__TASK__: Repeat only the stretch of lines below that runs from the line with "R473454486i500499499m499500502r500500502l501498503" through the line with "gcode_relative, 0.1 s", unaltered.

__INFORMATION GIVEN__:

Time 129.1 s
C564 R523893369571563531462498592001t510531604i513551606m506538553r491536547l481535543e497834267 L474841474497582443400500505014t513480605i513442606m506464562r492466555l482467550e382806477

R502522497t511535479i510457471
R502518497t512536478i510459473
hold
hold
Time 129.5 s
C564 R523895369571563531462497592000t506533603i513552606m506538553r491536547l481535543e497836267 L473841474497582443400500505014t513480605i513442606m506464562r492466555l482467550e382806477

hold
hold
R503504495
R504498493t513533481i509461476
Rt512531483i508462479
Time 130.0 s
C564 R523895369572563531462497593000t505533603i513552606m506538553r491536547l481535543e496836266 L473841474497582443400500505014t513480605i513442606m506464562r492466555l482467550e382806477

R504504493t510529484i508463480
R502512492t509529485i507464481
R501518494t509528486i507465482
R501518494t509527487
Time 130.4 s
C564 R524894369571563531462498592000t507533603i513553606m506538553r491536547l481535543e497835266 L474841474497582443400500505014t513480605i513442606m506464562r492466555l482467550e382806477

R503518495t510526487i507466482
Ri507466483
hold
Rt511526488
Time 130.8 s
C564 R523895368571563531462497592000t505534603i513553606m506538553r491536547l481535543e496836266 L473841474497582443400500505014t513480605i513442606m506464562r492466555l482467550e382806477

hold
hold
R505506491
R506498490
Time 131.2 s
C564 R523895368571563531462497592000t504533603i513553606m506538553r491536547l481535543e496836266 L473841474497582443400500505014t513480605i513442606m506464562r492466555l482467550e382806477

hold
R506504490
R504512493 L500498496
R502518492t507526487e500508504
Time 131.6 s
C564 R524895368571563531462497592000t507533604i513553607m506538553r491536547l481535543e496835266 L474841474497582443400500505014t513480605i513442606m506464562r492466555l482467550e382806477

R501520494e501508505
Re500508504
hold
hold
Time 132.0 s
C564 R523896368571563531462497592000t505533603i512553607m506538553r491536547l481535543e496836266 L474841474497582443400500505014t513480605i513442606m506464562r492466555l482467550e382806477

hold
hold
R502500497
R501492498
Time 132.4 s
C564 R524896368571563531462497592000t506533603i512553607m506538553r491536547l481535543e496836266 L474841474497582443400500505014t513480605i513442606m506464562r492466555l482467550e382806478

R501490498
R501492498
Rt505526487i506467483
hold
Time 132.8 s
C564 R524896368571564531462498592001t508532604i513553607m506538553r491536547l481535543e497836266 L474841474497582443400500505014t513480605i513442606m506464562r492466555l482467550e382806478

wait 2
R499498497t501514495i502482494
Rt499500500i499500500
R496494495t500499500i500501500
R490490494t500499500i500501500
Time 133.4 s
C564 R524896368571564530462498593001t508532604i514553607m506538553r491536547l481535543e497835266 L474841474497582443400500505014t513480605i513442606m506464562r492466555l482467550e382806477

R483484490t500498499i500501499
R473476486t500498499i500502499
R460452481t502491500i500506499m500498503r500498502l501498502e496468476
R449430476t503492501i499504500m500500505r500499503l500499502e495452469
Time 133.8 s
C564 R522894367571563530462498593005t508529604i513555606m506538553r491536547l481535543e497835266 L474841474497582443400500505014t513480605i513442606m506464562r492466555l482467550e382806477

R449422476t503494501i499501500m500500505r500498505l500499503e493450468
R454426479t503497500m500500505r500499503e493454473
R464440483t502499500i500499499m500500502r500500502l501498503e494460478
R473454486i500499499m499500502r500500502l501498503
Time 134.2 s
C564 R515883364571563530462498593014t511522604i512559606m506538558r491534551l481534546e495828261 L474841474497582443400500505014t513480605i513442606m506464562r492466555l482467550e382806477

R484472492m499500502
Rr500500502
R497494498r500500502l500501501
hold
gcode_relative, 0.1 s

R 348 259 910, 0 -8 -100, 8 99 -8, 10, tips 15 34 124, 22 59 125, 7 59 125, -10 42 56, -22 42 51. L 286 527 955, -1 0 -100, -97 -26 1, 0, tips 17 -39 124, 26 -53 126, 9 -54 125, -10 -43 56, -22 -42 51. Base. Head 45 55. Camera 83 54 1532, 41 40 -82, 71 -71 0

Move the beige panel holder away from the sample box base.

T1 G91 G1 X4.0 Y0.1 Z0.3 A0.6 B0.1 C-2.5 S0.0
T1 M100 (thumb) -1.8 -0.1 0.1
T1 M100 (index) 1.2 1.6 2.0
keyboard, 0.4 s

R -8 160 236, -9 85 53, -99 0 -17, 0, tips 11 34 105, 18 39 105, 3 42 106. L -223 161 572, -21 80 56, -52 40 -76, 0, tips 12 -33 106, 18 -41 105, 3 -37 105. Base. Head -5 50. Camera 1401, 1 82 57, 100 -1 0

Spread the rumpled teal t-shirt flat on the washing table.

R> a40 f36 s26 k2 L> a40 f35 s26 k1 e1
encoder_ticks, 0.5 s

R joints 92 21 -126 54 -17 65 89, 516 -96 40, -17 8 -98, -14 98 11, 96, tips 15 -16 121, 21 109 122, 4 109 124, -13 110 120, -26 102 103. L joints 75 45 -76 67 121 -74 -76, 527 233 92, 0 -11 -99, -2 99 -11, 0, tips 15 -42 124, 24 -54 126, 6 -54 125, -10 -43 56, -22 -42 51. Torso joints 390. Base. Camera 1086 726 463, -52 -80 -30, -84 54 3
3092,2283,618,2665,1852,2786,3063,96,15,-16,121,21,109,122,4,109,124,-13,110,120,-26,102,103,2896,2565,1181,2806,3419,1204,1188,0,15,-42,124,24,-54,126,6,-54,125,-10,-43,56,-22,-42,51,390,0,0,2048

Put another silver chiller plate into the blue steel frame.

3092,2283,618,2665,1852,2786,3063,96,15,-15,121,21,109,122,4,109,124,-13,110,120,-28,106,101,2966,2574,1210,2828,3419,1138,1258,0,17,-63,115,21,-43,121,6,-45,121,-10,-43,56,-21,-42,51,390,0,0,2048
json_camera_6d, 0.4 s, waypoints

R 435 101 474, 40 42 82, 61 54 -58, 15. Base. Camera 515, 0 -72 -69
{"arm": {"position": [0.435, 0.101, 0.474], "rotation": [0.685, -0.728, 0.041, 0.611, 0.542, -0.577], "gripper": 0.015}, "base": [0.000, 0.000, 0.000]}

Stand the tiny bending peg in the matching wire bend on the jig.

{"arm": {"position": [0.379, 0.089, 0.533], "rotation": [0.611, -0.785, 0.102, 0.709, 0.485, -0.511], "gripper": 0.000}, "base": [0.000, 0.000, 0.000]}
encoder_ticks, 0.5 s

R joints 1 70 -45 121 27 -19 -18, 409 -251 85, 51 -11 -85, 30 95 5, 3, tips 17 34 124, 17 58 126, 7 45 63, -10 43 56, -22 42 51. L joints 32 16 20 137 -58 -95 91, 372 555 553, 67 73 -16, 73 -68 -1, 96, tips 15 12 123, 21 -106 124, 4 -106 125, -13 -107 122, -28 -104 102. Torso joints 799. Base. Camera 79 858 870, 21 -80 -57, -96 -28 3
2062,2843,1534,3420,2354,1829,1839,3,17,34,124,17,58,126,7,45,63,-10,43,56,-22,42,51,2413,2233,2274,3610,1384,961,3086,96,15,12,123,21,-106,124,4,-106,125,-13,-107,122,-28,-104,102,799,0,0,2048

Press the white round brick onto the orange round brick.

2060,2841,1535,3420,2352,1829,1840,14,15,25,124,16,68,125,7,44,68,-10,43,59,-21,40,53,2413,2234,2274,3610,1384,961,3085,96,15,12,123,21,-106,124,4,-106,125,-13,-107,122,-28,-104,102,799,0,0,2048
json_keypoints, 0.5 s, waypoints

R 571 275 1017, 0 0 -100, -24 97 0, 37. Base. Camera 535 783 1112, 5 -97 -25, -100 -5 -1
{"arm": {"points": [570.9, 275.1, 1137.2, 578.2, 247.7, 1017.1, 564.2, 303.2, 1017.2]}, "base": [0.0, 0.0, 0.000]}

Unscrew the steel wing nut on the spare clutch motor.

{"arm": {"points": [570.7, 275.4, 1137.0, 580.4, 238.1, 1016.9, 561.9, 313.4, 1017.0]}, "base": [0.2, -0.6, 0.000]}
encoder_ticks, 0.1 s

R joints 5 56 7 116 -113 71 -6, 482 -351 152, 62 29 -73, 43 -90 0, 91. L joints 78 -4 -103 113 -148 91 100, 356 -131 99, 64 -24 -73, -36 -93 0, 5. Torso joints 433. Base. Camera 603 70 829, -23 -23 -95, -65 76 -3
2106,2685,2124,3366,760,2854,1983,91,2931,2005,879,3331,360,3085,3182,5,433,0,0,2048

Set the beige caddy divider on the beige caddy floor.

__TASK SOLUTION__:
R473454486i500499499m499500502r500500502l501498503
Time 134.2 s
C564 R515883364571563530462498593014t511522604i512559606m506538558r491534551l481534546e495828261 L474841474497582443400500505014t513480605i513442606m506464562r492466555l482467550e382806477

R484472492m499500502
Rr500500502
R497494498r500500502l500501501
hold
gcode_relative, 0.1 s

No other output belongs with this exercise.